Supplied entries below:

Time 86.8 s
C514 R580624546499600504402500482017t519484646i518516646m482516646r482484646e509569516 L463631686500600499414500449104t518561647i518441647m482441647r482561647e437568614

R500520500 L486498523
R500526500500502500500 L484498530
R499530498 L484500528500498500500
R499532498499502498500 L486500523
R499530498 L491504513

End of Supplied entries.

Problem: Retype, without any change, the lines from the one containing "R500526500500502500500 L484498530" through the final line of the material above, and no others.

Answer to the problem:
R500526500500502500500 L484498530
R499530498 L484500528500498500500
R499532498499502498500 L486500523
R499530498 L491504513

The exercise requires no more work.